🤖 AI Summary
Existing zero-shot stance detection (ZSSD) methods suffer from weak generalization, poor target–text alignment, and limited interpretability: they over-rely on explicit reasoning, lack fine-grained explanations, and fail to explicitly model the reasoning process. This paper proposes IRIS, the first framework to formulate stance detection as an information retrieval ranking task. IRIS jointly models implicit reasoning paths and explicit linguistic features grounded in affective-cognitive dimensions—without requiring reasoning annotations—enabling fine-grained, interpretable predictions. Leveraging large language models, IRIS co-optimizes intrinsic sequential structure and semantic plausibility, significantly enhancing transparency and cross-target generalization.
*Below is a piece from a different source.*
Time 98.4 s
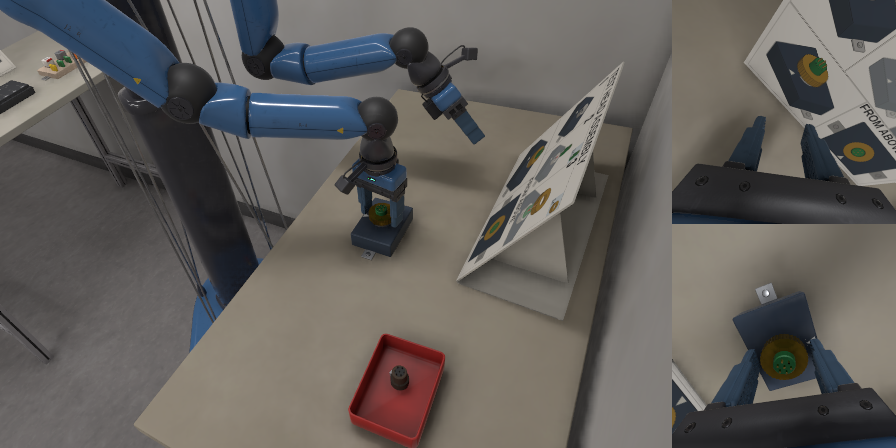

On benchmarks including VAST and EZ-STANCE, IRIS achieves superior performance using only 10%–50% of training data compared to state-of-the-art methods, empirically validating its robust generalization capability and explanatory advantage.
📝 Abstract
Zero-Shot Stance Detection (ZSSD) identifies the attitude of the post toward unseen targets. Existing research using contrastive, meta-learning, or data augmentation suffers from generalizability issues or lack of coherence between text and target. Recent works leveraging large language models (LLMs) for ZSSD focus either on improving unseen target-specific knowledge or generating explanations for stance analysis. However, most of these works are limited by their over-reliance on explicit reasoning, provide coarse explanations that lack nuance, and do not explicitly model the reasoning process, making it difficult to interpret the model's predictions. To address these issues, in our study, we develop a novel interpretable ZSSD framework, IRIS. We provide an interpretable understanding of the attitude of the input towards the target implicitly based on sequences within the text (implicit rationales) and explicitly based on linguistic measures (explicit rationales). IRIS considers stance detection as an information retrieval ranking task, understanding the relevance of implicit rationales for different stances to guide the model towards correct predictions without requiring the ground-truth of rationales, thus providing inherent interpretability. In addition, explicit rationales based on communicative features help decode the emotional and cognitive dimensions of stance, offering an interpretable understanding of the author's attitude towards the given target. Extensive experiments on the benchmark datasets of VAST, EZ-STANCE, P-Stance, and RFD using 50%, 30%, and even 10% training data prove the generalizability of our model, benefiting from the proposed architecture and interpretable design.